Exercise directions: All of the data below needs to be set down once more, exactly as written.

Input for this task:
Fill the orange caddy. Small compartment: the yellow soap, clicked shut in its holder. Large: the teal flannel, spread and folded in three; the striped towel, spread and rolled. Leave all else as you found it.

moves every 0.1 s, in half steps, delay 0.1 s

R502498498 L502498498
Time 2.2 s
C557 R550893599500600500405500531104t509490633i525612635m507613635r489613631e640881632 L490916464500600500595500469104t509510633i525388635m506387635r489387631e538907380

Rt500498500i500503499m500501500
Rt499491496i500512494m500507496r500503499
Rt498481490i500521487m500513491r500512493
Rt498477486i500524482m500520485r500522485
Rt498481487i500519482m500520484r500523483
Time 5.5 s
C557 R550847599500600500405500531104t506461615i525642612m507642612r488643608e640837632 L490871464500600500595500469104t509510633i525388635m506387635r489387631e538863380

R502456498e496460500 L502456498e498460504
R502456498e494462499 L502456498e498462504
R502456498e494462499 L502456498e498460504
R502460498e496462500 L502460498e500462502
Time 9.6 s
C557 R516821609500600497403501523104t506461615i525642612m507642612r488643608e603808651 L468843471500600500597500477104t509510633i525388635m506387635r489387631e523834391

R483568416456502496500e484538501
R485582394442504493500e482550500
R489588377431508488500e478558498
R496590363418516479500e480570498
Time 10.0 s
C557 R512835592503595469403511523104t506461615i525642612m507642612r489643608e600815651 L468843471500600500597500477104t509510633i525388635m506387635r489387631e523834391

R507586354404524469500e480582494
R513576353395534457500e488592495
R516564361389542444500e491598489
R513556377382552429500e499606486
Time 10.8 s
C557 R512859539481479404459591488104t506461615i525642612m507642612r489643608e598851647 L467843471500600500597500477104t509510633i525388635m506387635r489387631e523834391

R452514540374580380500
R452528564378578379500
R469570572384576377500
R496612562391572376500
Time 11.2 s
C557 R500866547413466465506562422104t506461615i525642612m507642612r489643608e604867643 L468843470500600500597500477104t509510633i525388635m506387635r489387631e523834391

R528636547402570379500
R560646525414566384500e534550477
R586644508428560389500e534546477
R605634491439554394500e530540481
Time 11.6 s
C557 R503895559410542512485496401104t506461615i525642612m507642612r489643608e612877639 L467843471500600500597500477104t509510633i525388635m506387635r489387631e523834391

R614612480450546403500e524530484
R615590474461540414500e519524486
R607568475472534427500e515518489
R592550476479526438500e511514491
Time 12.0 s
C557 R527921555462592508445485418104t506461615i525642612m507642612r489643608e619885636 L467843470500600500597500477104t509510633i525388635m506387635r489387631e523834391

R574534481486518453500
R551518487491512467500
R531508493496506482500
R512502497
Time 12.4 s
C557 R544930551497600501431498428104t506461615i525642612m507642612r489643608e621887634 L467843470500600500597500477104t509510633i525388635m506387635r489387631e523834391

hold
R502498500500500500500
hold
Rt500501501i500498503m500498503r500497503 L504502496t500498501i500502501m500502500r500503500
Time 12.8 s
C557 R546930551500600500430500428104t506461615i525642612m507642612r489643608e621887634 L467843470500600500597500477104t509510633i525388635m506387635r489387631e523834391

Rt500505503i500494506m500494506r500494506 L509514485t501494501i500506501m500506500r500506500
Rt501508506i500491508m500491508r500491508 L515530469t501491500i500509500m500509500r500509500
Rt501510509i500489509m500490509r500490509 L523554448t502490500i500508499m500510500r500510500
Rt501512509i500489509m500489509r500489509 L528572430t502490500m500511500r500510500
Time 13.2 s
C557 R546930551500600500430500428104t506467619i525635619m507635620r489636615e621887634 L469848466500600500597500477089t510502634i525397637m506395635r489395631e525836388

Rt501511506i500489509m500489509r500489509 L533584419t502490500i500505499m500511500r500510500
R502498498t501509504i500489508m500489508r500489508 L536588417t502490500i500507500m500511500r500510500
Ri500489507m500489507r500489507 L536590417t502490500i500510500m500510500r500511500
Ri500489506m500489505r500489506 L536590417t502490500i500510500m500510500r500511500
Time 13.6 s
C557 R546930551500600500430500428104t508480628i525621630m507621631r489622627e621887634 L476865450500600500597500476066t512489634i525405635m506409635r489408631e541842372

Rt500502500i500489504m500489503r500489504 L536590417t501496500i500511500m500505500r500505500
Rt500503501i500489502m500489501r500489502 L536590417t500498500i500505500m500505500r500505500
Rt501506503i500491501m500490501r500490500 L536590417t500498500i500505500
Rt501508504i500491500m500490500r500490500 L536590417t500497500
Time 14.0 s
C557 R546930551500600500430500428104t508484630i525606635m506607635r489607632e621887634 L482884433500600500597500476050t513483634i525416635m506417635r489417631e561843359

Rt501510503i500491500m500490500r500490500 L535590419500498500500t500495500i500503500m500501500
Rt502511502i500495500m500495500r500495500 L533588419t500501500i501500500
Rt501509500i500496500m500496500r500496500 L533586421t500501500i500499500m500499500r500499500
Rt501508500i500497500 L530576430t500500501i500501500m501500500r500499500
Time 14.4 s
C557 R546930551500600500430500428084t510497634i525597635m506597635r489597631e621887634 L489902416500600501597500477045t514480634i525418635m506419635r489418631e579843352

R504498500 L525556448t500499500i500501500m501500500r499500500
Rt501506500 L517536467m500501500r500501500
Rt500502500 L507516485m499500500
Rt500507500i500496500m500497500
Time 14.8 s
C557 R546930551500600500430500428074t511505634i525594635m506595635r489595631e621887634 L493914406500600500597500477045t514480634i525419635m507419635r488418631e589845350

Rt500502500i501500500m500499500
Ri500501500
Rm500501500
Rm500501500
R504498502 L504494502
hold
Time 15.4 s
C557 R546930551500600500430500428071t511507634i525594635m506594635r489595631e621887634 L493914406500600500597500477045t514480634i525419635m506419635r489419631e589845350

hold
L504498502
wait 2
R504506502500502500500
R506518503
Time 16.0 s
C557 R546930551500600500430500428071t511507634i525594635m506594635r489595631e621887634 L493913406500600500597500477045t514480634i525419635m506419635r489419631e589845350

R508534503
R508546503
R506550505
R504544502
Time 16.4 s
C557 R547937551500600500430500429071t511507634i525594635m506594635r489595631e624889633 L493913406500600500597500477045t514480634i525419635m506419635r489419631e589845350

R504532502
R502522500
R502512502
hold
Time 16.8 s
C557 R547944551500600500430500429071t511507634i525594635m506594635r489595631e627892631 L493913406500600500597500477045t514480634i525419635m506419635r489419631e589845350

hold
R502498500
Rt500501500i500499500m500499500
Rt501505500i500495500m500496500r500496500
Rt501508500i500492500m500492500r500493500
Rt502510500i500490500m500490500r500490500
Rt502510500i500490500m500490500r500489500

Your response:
Fill the orange caddy. Small compartment: the yellow soap, clicked shut in its holder. Large: the teal flannel, spread and folded in three; the striped towel, spread and rolled. Leave all else as you found it.

moves every 0.1 s, in half steps, delay 0.1 s

R502498498 L502498498
Time 2.2 s
C557 R550893599500600500405500531104t509490633i525612635m507613635r489613631e640881632 L490916464500600500595500469104t509510633i525388635m506387635r489387631e538907380

Rt500498500i500503499m500501500
Rt499491496i500512494m500507496r500503499
Rt498481490i500521487m500513491r500512493
Rt498477486i500524482m500520485r500522485
Rt498481487i500519482m500520484r500523483
Time 5.5 s
C557 R550847599500600500405500531104t506461615i525642612m507642612r488643608e640837632 L490871464500600500595500469104t509510633i525388635m506387635r489387631e538863380

R502456498e496460500 L502456498e498460504
R502456498e494462499 L502456498e498462504
R502456498e494462499 L502456498e498460504
R502460498e496462500 L502460498e500462502
Time 9.6 s
C557 R516821609500600497403501523104t506461615i525642612m507642612r488643608e603808651 L468843471500600500597500477104t509510633i525388635m506387635r489387631e523834391

R483568416456502496500e484538501
R485582394442504493500e482550500
R489588377431508488500e478558498
R496590363418516479500e480570498
Time 10.0 s
C557 R512835592503595469403511523104t506461615i525642612m507642612r489643608e600815651 L468843471500600500597500477104t509510633i525388635m506387635r489387631e523834391

R507586354404524469500e480582494
R513576353395534457500e488592495
R516564361389542444500e491598489
R513556377382552429500e499606486
Time 10.8 s
C557 R512859539481479404459591488104t506461615i525642612m507642612r489643608e598851647 L467843471500600500597500477104t509510633i525388635m506387635r489387631e523834391

R452514540374580380500
R452528564378578379500
R469570572384576377500
R496612562391572376500
Time 11.2 s
C557 R500866547413466465506562422104t506461615i525642612m507642612r489643608e604867643 L468843470500600500597500477104t509510633i525388635m506387635r489387631e523834391

R528636547402570379500
R560646525414566384500e534550477
R586644508428560389500e534546477
R605634491439554394500e530540481
Time 11.6 s
C557 R503895559410542512485496401104t506461615i525642612m507642612r489643608e612877639 L467843471500600500597500477104t509510633i525388635m506387635r489387631e523834391

R614612480450546403500e524530484
R615590474461540414500e519524486
R607568475472534427500e515518489
R592550476479526438500e511514491
Time 12.0 s
C557 R527921555462592508445485418104t506461615i525642612m507642612r489643608e619885636 L467843470500600500597500477104t509510633i525388635m506387635r489387631e523834391

R574534481486518453500
R551518487491512467500
R531508493496506482500
R512502497
Time 12.4 s
C557 R544930551497600501431498428104t506461615i525642612m507642612r489643608e621887634 L467843470500600500597500477104t509510633i525388635m506387635r489387631e523834391

hold
R502498500500500500500
hold
Rt500501501i500498503m500498503r500497503 L504502496t500498501i500502501m500502500r500503500
Time 12.8 s
C557 R546930551500600500430500428104t506461615i525642612m507642612r489643608e621887634 L467843470500600500597500477104t509510633i525388635m506387635r489387631e523834391

Rt500505503i500494506m500494506r500494506 L509514485t501494501i500506501m500506500r500506500
Rt501508506i500491508m500491508r500491508 L515530469t501491500i500509500m500509500r500509500
Rt501510509i500489509m500490509r500490509 L523554448t502490500i500508499m500510500r500510500
Rt501512509i500489509m500489509r500489509 L528572430t502490500m500511500r500510500
Time 13.2 s
C557 R546930551500600500430500428104t506467619i525635619m507635620r489636615e621887634 L469848466500600500597500477089t510502634i525397637m506395635r489395631e525836388

Rt501511506i500489509m500489509r500489509 L533584419t502490500i500505499m500511500r500510500
R502498498t501509504i500489508m500489508r500489508 L536588417t502490500i500507500m500511500r500510500
Ri500489507m500489507r500489507 L536590417t502490500i500510500m500510500r500511500
Ri500489506m500489505r500489506 L536590417t502490500i500510500m500510500r500511500
Time 13.6 s
C557 R546930551500600500430500428104t508480628i525621630m507621631r489622627e621887634 L476865450500600500597500476066t512489634i525405635m506409635r489408631e541842372

Rt500502500i500489504m500489503r500489504 L536590417t501496500i500511500m500505500r500505500
Rt500503501i500489502m500489501r500489502 L536590417t500498500i500505500m500505500r500505500
Rt501506503i500491501m500490501r500490500 L536590417t500498500i500505500
Rt501508504i500491500m500490500r500490500 L536590417t500497500
Time 14.0 s
C557 R546930551500600500430500428104t508484630i525606635m506607635r489607632e621887634 L482884433500600500597500476050t513483634i525416635m506417635r489417631e561843359

Rt501510503i500491500m500490500r500490500 L535590419500498500500t500495500i500503500m500501500
Rt502511502i500495500m500495500r500495500 L533588419t500501500i501500500
Rt501509500i500496500m500496500r500496500 L533586421t500501500i500499500m500499500r500499500
Rt501508500i500497500 L530576430t500500501i500501500m501500500r500499500
Time 14.4 s
C557 R546930551500600500430500428084t510497634i525597635m506597635r489597631e621887634 L489902416500600501597500477045t514480634i525418635m506419635r489418631e579843352

R504498500 L525556448t500499500i500501500m501500500r499500500
Rt501506500 L517536467m500501500r500501500
Rt500502500 L507516485m499500500
Rt500507500i500496500m500497500
Time 14.8 s
C557 R546930551500600500430500428074t511505634i525594635m506595635r489595631e621887634 L493914406500600500597500477045t514480634i525419635m507419635r488418631e589845350

Rt500502500i501500500m500499500
Ri500501500
Rm500501500
Rm500501500
R504498502 L504494502
hold
Time 15.4 s
C557 R546930551500600500430500428071t511507634i525594635m506594635r489595631e621887634 L493914406500600500597500477045t514480634i525419635m506419635r489419631e589845350

hold
L504498502
wait 2
R504506502500502500500
R506518503
Time 16.0 s
C557 R546930551500600500430500428071t511507634i525594635m506594635r489595631e621887634 L493913406500600500597500477045t514480634i525419635m506419635r489419631e589845350

R508534503
R508546503
R506550505
R504544502
Time 16.4 s
C557 R547937551500600500430500429071t511507634i525594635m506594635r489595631e624889633 L493913406500600500597500477045t514480634i525419635m506419635r489419631e589845350

R504532502
R502522500
R502512502
hold
Time 16.8 s
C557 R547944551500600500430500429071t511507634i525594635m506594635r489595631e627892631 L493913406500600500597500477045t514480634i525419635m506419635r489419631e589845350

hold
R502498500
Rt500501500i500499500m500499500
Rt501505500i500495500m500496500r500496500
Rt501508500i500492500m500492500r500493500
Rt502510500i500490500m500490500r500490500
Rt502510500i500490500m500490500r500489500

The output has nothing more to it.